En 2020, Washington realizó un ataque relámpago en Irak que puso fin a la vida del alto mando militar iraní, Qasem Soleimani. Ver botas estadounidenses desplegadas en Venezuela es muy difícil, pero un ataque aéreo no es improbable. Trump ya ha conducido ofensivas de esta índole durante su segundo mandato: como el ataque contra los hutíes en Yemen a principios de año o el bombardeo a las instalaciones nucleares de Irán. Este último fue un operativo que precipitó Estados Unidos al borde de una guerra regional, pero que al final sirvió como herramienta de presión al régimen de los ayatolás, además de, supuestamente, reconducir las conversaciones sobre el programa nuclear.
Que Trump ordenara ataques militares efectistas contra instalaciones de Venezuela no es descartable. Si hay interés en negociar con Venezuela y con el régimen de Maduro, a estas alturas parece ser mínimo. Al principio de mandato, Trump situó a Richard Grenell -exembajador estadounidense en Alemania- para trabajar en las relaciones con Venezuela. La visión de Grenell era mucho más de negocios y de hecho consiguió un acuerdo para que el gigante petrolero estadounidense Chevron pudiera seguir operando.
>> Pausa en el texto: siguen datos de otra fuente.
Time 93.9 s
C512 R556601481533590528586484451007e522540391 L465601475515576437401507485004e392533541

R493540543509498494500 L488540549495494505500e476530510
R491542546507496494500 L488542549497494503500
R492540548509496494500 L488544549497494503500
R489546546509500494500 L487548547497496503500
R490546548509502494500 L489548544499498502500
En el otro extremo está el secretario de Estado, Marco Rubio, quien apuesta por la mano dura contra el régimen de Maduro. Grenell hace tiempo que fue apartado del cargo y reubicado al frente del Kennedy Center. Esto, junto al endurecimiento de las presiones militares contra Venezuela, indican que la visión de Rubio se ha impuesto. Las grandes reservas de petróleo venezolano juegan un papel clave en la escalada militar contra Venezuela. Aunque la cuestión sigue siendo cómo el gobierno Trump quiere aproximarse a estas: a través de acuerdos comerciales sin importar quién gobierne, o con un régimen más favorable a los intereses estadounidenses.